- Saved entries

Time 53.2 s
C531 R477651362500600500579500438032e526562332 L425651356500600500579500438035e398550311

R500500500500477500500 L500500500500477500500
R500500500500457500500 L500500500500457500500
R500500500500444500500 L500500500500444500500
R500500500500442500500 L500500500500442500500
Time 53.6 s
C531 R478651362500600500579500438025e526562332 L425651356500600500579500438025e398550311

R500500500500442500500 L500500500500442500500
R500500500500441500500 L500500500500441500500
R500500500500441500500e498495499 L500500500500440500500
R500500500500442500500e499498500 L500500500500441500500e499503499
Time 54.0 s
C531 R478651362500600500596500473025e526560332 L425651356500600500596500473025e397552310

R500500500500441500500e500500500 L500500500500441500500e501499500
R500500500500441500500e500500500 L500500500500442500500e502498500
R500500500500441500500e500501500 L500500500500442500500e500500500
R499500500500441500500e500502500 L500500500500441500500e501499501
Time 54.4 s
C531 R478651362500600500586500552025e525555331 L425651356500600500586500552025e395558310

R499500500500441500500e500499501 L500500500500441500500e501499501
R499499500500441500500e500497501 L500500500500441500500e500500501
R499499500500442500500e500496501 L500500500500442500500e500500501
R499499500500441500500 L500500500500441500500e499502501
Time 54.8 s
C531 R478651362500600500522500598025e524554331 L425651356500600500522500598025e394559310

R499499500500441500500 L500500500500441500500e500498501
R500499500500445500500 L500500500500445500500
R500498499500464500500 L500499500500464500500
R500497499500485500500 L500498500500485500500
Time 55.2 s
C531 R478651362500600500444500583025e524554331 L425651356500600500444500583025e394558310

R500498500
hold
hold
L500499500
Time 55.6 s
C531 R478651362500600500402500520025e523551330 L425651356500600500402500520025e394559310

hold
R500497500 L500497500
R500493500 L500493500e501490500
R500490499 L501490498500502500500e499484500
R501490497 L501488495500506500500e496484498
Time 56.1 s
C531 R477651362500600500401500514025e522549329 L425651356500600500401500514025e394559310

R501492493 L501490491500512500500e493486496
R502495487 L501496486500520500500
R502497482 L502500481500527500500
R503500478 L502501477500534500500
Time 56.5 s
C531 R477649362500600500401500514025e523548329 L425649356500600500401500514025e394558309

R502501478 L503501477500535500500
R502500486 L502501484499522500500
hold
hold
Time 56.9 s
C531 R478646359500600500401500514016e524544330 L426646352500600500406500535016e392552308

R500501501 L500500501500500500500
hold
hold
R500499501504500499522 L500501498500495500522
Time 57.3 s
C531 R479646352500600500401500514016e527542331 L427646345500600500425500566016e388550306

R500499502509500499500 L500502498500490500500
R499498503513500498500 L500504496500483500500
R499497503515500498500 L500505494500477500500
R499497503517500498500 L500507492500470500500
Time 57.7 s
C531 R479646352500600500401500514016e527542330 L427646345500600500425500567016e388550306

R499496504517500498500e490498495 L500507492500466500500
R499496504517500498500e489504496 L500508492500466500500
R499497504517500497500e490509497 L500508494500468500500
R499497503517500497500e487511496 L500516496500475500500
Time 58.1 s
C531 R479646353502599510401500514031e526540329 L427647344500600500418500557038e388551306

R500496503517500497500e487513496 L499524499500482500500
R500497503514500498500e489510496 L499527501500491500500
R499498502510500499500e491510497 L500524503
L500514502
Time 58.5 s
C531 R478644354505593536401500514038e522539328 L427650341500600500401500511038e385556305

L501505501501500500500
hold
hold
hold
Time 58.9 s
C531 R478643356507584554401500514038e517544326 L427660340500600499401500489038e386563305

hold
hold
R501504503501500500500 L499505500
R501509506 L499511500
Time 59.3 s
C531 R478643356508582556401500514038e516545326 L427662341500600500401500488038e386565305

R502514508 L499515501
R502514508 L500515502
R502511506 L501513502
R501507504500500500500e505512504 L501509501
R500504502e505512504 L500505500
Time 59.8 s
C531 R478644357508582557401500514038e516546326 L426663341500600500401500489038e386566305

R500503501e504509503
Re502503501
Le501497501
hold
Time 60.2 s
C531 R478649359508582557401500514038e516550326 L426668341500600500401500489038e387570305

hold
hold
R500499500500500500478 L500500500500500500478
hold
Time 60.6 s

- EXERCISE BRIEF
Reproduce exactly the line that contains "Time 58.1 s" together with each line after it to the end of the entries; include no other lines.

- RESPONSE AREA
Time 58.1 s
C531 R479646353502599510401500514031e526540329 L427647344500600500418500557038e388551306

R500496503517500497500e487513496 L499524499500482500500
R500497503514500498500e489510496 L499527501500491500500
R499498502510500499500e491510497 L500524503
L500514502
Time 58.5 s
C531 R478644354505593536401500514038e522539328 L427650341500600500401500511038e385556305

L501505501501500500500
hold
hold
hold
Time 58.9 s
C531 R478643356507584554401500514038e517544326 L427660340500600499401500489038e386563305

hold
hold
R501504503501500500500 L499505500
R501509506 L499511500
Time 59.3 s
C531 R478643356508582556401500514038e516545326 L427662341500600500401500488038e386565305

R502514508 L499515501
R502514508 L500515502
R502511506 L501513502
R501507504500500500500e505512504 L501509501
R500504502e505512504 L500505500
Time 59.8 s
C531 R478644357508582557401500514038e516546326 L426663341500600500401500489038e386566305

R500503501e504509503
Re502503501
Le501497501
hold
Time 60.2 s
C531 R478649359508582557401500514038e516550326 L426668341500600500401500489038e387570305

hold
hold
R500499500500500500478 L500500500500500500478
hold
Time 60.6 s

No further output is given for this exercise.